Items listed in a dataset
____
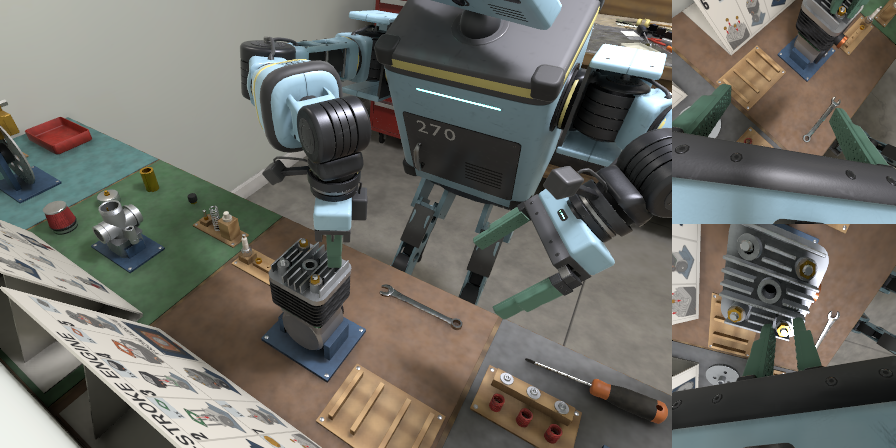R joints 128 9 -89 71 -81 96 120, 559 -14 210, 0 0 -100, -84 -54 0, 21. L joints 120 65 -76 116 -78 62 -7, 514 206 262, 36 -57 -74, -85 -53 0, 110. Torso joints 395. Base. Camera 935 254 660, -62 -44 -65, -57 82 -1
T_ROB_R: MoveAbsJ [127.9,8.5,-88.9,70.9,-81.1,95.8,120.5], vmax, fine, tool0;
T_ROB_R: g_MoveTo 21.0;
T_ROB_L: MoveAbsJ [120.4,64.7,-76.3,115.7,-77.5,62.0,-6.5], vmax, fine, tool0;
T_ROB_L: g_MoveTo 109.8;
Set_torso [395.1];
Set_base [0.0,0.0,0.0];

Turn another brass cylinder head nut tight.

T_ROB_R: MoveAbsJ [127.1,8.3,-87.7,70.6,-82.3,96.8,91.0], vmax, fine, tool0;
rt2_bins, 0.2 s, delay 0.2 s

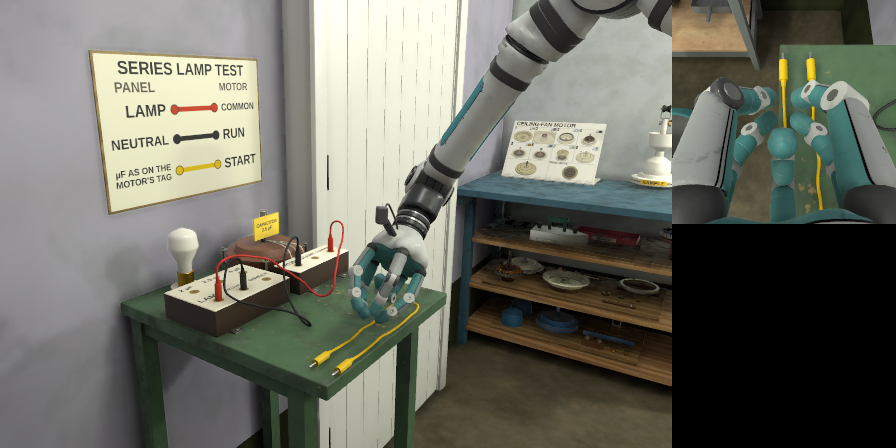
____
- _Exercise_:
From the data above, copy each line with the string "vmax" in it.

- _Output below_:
T_ROB_R: MoveAbsJ [127.9,8.5,-88.9,70.9,-81.1,95.8,120.5], vmax, fine, tool0;
T_ROB_L: MoveAbsJ [120.4,64.7,-76.3,115.7,-77.5,62.0,-6.5], vmax, fine, tool0;
T_ROB_R: MoveAbsJ [127.1,8.3,-87.7,70.6,-82.3,96.8,91.0], vmax, fine, tool0;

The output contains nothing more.